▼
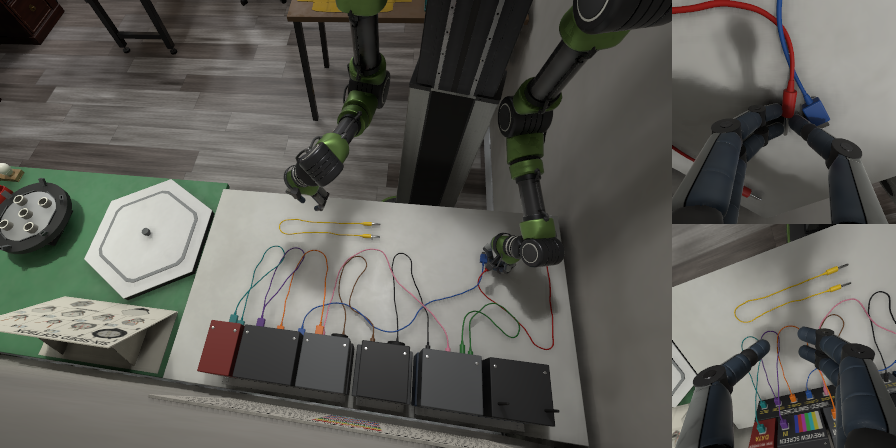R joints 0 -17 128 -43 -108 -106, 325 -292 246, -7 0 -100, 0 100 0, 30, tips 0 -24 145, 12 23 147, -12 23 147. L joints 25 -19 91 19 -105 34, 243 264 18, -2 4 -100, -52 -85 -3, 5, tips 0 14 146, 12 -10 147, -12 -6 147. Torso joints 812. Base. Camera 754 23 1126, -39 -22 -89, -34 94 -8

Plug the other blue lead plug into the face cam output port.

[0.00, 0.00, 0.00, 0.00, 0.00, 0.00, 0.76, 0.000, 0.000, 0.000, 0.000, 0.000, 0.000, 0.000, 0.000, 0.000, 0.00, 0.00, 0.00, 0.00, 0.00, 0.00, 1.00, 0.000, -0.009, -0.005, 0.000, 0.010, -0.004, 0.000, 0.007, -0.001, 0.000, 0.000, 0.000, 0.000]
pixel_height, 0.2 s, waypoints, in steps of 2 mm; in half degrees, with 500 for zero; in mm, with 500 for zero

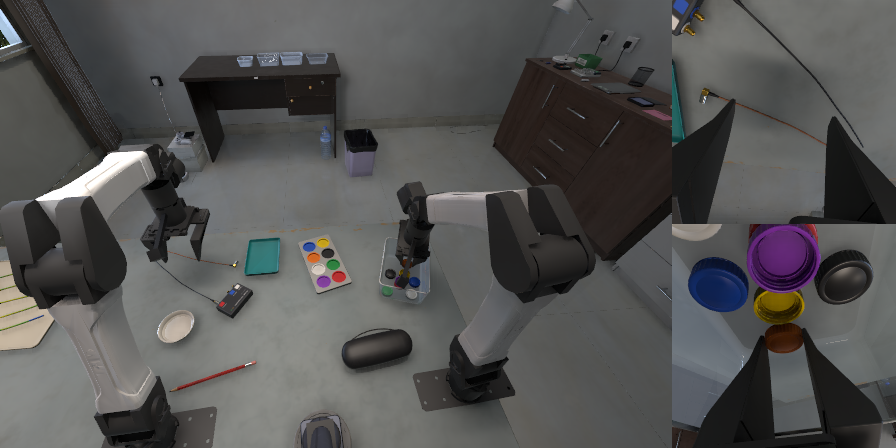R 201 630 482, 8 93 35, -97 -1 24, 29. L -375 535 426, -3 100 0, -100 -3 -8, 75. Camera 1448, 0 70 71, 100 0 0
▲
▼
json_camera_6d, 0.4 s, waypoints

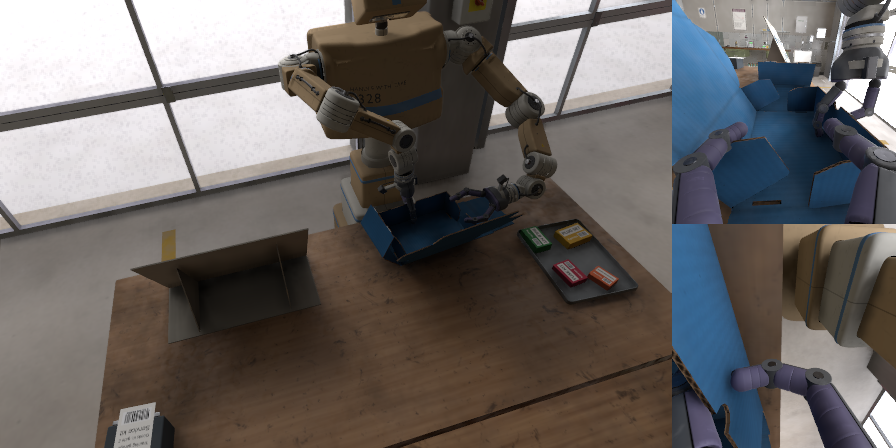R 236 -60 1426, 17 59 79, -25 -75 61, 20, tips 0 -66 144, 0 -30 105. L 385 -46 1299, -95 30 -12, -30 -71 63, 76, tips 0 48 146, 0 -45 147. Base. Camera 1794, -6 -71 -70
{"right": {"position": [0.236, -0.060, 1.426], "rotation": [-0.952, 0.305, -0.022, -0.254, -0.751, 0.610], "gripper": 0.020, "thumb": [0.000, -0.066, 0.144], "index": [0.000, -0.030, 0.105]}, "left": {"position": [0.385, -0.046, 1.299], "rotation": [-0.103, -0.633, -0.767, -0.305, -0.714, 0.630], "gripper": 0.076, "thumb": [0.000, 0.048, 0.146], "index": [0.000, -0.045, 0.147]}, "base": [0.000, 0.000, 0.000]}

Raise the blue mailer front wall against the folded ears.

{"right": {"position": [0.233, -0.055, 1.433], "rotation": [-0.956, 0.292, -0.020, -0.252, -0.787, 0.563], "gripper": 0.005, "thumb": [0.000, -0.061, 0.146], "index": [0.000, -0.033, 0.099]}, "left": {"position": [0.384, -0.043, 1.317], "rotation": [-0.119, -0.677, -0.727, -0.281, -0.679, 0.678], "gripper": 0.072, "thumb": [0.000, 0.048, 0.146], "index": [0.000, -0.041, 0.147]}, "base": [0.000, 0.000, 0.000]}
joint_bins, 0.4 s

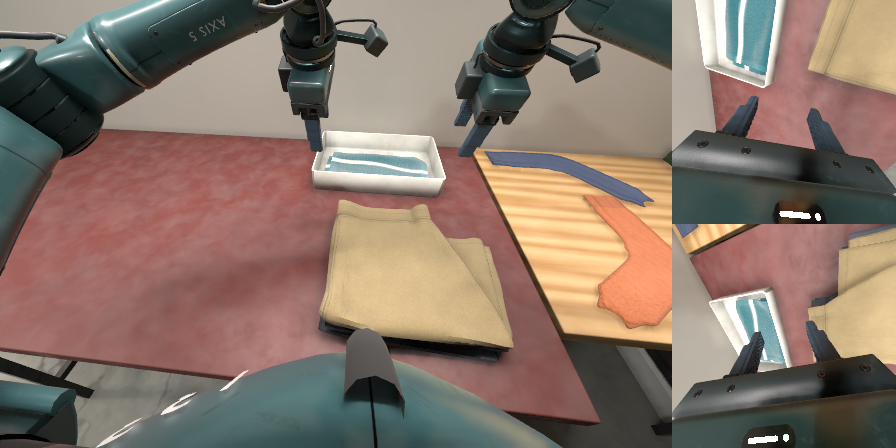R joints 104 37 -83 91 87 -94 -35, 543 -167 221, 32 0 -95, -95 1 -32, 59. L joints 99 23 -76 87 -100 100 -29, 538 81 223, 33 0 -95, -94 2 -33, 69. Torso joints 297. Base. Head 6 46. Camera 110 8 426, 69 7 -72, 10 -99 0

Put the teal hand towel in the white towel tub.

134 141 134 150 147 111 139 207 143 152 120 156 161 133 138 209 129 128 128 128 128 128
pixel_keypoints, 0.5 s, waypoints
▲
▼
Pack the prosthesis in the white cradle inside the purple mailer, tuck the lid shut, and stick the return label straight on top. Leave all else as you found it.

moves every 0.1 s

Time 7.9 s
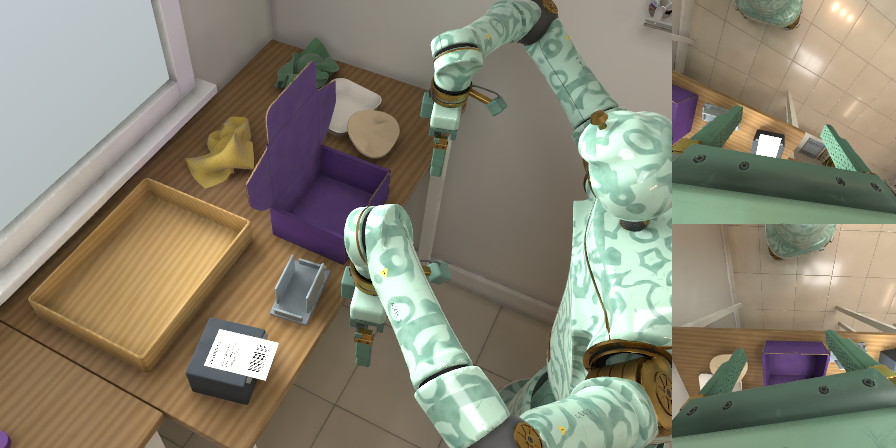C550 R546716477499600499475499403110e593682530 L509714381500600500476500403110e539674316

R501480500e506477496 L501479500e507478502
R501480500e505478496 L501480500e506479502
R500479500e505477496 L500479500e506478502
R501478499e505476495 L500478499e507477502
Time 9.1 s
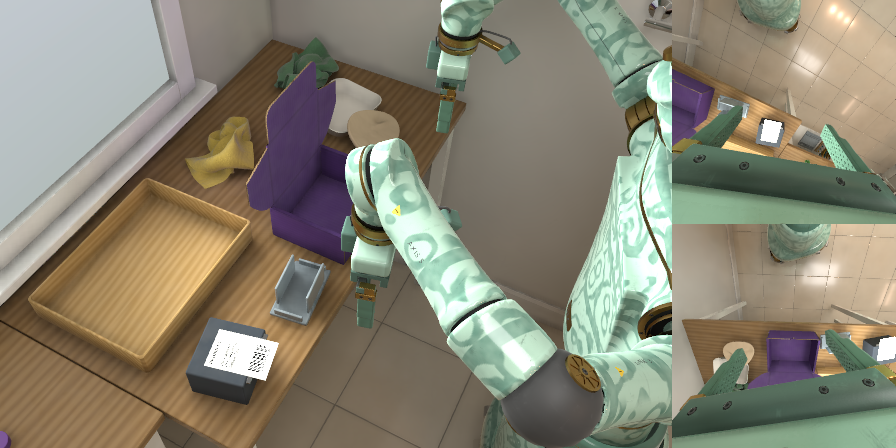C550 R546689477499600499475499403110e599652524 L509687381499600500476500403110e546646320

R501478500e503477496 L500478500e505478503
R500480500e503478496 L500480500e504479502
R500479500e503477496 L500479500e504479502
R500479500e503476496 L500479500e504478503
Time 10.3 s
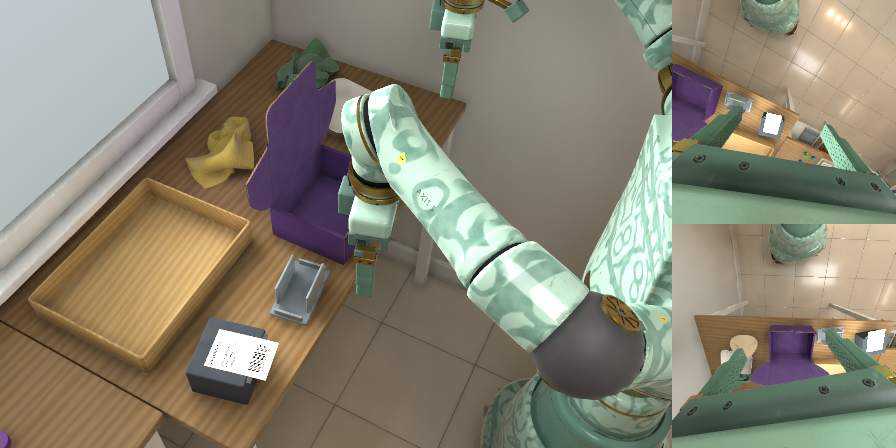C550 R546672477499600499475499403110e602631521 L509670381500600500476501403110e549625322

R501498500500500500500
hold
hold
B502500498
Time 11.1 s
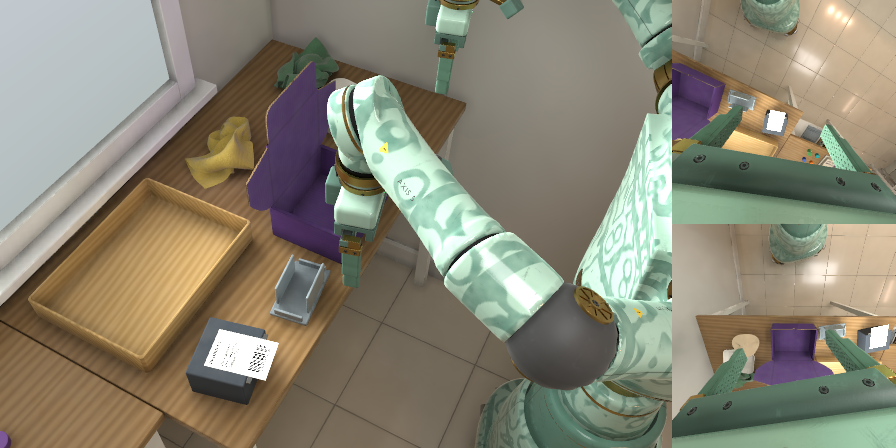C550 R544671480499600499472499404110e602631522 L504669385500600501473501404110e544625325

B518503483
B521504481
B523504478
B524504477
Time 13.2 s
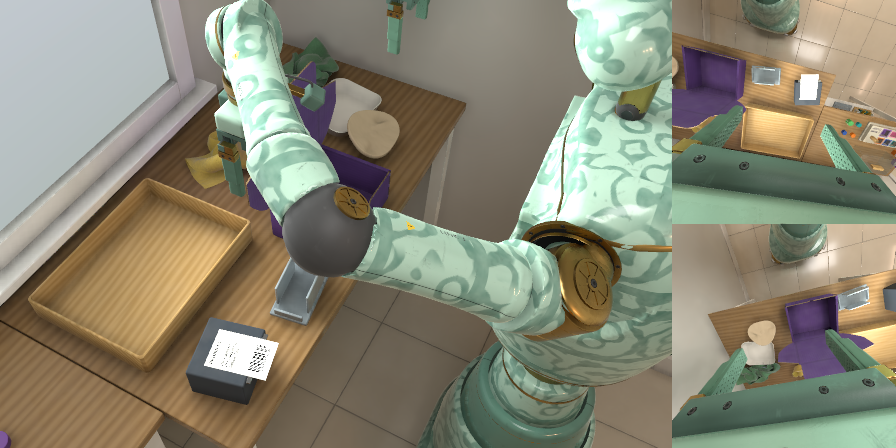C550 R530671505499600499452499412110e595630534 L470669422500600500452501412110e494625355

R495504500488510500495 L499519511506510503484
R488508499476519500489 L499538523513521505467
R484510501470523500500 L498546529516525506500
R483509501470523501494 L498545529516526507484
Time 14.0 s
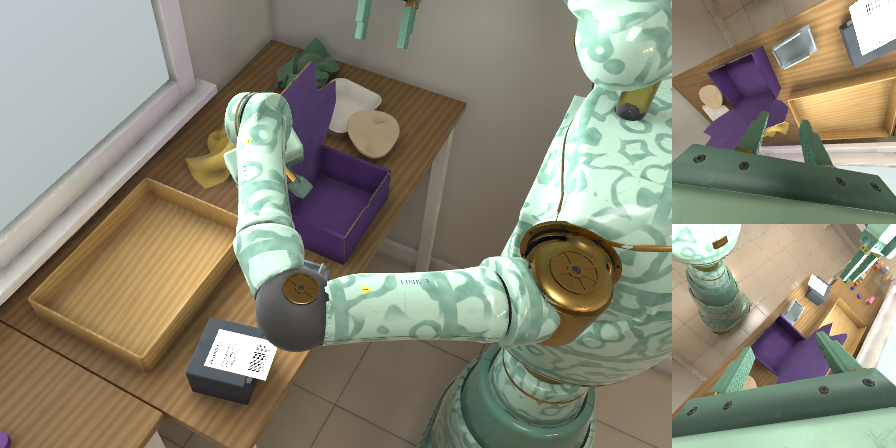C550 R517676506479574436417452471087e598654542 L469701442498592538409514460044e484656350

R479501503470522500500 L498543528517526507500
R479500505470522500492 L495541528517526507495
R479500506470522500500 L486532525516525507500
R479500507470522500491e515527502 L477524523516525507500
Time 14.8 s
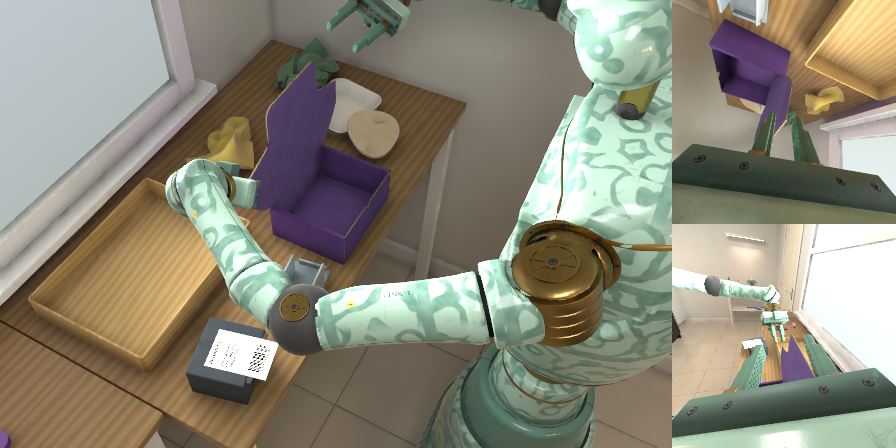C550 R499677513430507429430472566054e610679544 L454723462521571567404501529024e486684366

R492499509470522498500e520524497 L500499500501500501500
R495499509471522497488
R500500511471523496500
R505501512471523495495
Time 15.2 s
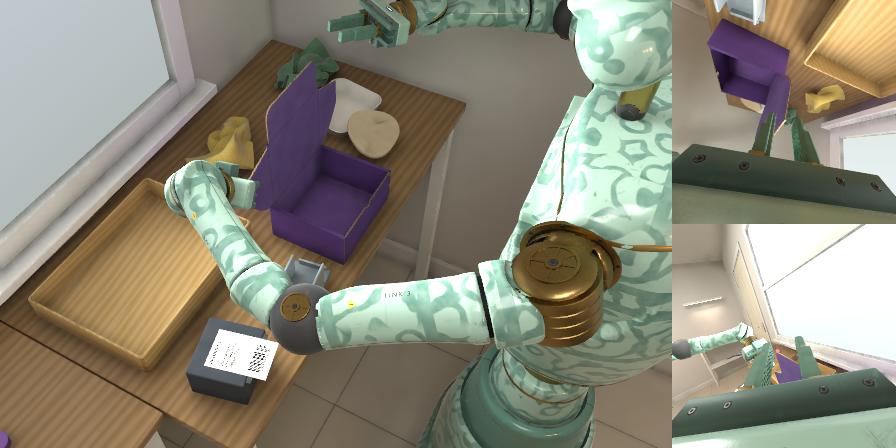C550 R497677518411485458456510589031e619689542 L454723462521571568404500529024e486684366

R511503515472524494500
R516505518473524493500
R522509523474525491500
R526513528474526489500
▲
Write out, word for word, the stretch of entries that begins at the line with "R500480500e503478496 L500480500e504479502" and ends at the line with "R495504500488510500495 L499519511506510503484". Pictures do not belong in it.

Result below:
R500480500e503478496 L500480500e504479502
R500479500e503477496 L500479500e504479502
R500479500e503476496 L500479500e504478503
Time 10.3 s
C550 R546672477499600499475499403110e602631521 L509670381500600500476501403110e549625322

R501498500500500500500
hold
hold
B502500498
Time 11.1 s
C550 R544671480499600499472499404110e602631522 L504669385500600501473501404110e544625325

B518503483
B521504481
B523504478
B524504477
Time 13.2 s
C550 R530671505499600499452499412110e595630534 L470669422500600500452501412110e494625355

R495504500488510500495 L499519511506510503484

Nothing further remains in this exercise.